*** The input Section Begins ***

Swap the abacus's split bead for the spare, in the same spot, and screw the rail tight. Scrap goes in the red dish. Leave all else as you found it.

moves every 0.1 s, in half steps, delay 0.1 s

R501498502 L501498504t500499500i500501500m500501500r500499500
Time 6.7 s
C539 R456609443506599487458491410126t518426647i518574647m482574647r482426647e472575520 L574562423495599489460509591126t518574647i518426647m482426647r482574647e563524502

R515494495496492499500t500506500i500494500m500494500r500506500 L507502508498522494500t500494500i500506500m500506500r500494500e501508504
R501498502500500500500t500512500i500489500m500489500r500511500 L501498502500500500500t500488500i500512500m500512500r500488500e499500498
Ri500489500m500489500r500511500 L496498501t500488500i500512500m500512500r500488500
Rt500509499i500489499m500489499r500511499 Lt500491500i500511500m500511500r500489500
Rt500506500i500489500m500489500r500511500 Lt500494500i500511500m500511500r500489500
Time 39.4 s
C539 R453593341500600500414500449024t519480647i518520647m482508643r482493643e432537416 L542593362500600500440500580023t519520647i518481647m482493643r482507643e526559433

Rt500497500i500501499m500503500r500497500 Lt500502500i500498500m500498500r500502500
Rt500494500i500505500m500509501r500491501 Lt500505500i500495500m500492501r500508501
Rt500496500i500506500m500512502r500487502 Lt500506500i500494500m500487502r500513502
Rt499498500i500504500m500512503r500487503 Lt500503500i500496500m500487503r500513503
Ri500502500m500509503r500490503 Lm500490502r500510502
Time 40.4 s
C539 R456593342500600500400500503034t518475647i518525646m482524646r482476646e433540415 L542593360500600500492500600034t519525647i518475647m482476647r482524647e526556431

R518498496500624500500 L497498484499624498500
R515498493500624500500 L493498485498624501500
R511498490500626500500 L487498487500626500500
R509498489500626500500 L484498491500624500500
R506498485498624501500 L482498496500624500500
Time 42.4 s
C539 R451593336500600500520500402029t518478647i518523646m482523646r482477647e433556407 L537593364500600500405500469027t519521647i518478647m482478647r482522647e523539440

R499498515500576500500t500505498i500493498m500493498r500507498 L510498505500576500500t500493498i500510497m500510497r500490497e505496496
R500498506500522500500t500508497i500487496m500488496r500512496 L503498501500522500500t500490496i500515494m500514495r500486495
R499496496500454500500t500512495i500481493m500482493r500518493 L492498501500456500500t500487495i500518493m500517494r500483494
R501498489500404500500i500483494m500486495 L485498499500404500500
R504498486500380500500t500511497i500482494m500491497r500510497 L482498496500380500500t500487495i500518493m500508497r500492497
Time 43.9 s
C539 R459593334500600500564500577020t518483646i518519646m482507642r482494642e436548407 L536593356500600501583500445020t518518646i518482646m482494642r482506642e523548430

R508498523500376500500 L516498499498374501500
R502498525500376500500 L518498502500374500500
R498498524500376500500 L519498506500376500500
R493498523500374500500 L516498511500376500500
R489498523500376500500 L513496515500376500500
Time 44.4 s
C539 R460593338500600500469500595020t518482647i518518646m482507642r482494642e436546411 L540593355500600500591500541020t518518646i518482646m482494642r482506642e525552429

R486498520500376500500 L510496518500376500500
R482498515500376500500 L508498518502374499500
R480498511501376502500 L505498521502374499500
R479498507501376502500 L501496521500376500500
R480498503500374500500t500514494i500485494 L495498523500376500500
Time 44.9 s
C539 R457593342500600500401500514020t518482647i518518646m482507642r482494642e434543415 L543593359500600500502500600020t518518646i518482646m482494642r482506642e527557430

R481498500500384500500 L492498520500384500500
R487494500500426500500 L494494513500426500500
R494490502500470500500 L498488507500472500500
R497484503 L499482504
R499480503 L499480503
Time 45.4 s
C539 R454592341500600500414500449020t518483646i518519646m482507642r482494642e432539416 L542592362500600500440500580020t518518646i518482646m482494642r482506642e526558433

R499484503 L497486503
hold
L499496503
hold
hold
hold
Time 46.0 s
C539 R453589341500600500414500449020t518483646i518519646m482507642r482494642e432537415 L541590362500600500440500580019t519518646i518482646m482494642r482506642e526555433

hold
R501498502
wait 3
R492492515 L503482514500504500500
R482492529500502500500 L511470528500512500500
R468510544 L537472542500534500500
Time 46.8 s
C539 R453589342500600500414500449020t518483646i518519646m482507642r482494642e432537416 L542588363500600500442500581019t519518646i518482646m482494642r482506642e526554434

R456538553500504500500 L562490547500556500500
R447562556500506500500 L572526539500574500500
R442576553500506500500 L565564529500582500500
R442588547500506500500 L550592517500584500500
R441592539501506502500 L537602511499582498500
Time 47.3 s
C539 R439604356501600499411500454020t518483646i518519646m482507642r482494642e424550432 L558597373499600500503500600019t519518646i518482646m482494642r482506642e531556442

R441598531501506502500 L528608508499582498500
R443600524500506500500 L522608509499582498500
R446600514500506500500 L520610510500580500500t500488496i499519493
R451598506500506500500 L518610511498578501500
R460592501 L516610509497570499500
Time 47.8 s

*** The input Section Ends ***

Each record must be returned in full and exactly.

Swap the abacus's split bead for the spare, in the same spot, and screw the rail tight. Scrap goes in the red dish. Leave all else as you found it.

moves every 0.1 s, in half steps, delay 0.1 s

R501498502 L501498504t500499500i500501500m500501500r500499500
Time 6.7 s
C539 R456609443506599487458491410126t518426647i518574647m482574647r482426647e472575520 L574562423495599489460509591126t518574647i518426647m482426647r482574647e563524502

R515494495496492499500t500506500i500494500m500494500r500506500 L507502508498522494500t500494500i500506500m500506500r500494500e501508504
R501498502500500500500t500512500i500489500m500489500r500511500 L501498502500500500500t500488500i500512500m500512500r500488500e499500498
Ri500489500m500489500r500511500 L496498501t500488500i500512500m500512500r500488500
Rt500509499i500489499m500489499r500511499 Lt500491500i500511500m500511500r500489500
Rt500506500i500489500m500489500r500511500 Lt500494500i500511500m500511500r500489500
Time 39.4 s
C539 R453593341500600500414500449024t519480647i518520647m482508643r482493643e432537416 L542593362500600500440500580023t519520647i518481647m482493643r482507643e526559433

Rt500497500i500501499m500503500r500497500 Lt500502500i500498500m500498500r500502500
Rt500494500i500505500m500509501r500491501 Lt500505500i500495500m500492501r500508501
Rt500496500i500506500m500512502r500487502 Lt500506500i500494500m500487502r500513502
Rt499498500i500504500m500512503r500487503 Lt500503500i500496500m500487503r500513503
Ri500502500m500509503r500490503 Lm500490502r500510502
Time 40.4 s
C539 R456593342500600500400500503034t518475647i518525646m482524646r482476646e433540415 L542593360500600500492500600034t519525647i518475647m482476647r482524647e526556431

R518498496500624500500 L497498484499624498500
R515498493500624500500 L493498485498624501500
R511498490500626500500 L487498487500626500500
R509498489500626500500 L484498491500624500500
R506498485498624501500 L482498496500624500500
Time 42.4 s
C539 R451593336500600500520500402029t518478647i518523646m482523646r482477647e433556407 L537593364500600500405500469027t519521647i518478647m482478647r482522647e523539440

R499498515500576500500t500505498i500493498m500493498r500507498 L510498505500576500500t500493498i500510497m500510497r500490497e505496496
R500498506500522500500t500508497i500487496m500488496r500512496 L503498501500522500500t500490496i500515494m500514495r500486495
R499496496500454500500t500512495i500481493m500482493r500518493 L492498501500456500500t500487495i500518493m500517494r500483494
R501498489500404500500i500483494m500486495 L485498499500404500500
R504498486500380500500t500511497i500482494m500491497r500510497 L482498496500380500500t500487495i500518493m500508497r500492497
Time 43.9 s
C539 R459593334500600500564500577020t518483646i518519646m482507642r482494642e436548407 L536593356500600501583500445020t518518646i518482646m482494642r482506642e523548430

R508498523500376500500 L516498499498374501500
R502498525500376500500 L518498502500374500500
R498498524500376500500 L519498506500376500500
R493498523500374500500 L516498511500376500500
R489498523500376500500 L513496515500376500500
Time 44.4 s
C539 R460593338500600500469500595020t518482647i518518646m482507642r482494642e436546411 L540593355500600500591500541020t518518646i518482646m482494642r482506642e525552429

R486498520500376500500 L510496518500376500500
R482498515500376500500 L508498518502374499500
R480498511501376502500 L505498521502374499500
R479498507501376502500 L501496521500376500500
R480498503500374500500t500514494i500485494 L495498523500376500500
Time 44.9 s
C539 R457593342500600500401500514020t518482647i518518646m482507642r482494642e434543415 L543593359500600500502500600020t518518646i518482646m482494642r482506642e527557430

R481498500500384500500 L492498520500384500500
R487494500500426500500 L494494513500426500500
R494490502500470500500 L498488507500472500500
R497484503 L499482504
R499480503 L499480503
Time 45.4 s
C539 R454592341500600500414500449020t518483646i518519646m482507642r482494642e432539416 L542592362500600500440500580020t518518646i518482646m482494642r482506642e526558433

R499484503 L497486503
hold
L499496503
hold
hold
hold
Time 46.0 s
C539 R453589341500600500414500449020t518483646i518519646m482507642r482494642e432537415 L541590362500600500440500580019t519518646i518482646m482494642r482506642e526555433

hold
R501498502
wait 3
R492492515 L503482514500504500500
R482492529500502500500 L511470528500512500500
R468510544 L537472542500534500500
Time 46.8 s
C539 R453589342500600500414500449020t518483646i518519646m482507642r482494642e432537416 L542588363500600500442500581019t519518646i518482646m482494642r482506642e526554434

R456538553500504500500 L562490547500556500500
R447562556500506500500 L572526539500574500500
R442576553500506500500 L565564529500582500500
R442588547500506500500 L550592517500584500500
R441592539501506502500 L537602511499582498500
Time 47.3 s
C539 R439604356501600499411500454020t518483646i518519646m482507642r482494642e424550432 L558597373499600500503500600019t519518646i518482646m482494642r482506642e531556442

R441598531501506502500 L528608508499582498500
R443600524500506500500 L522608509499582498500
R446600514500506500500 L520610510500580500500t500488496i499519493
R451598506500506500500 L518610511498578501500
R460592501 L516610509497570499500
Time 47.8 s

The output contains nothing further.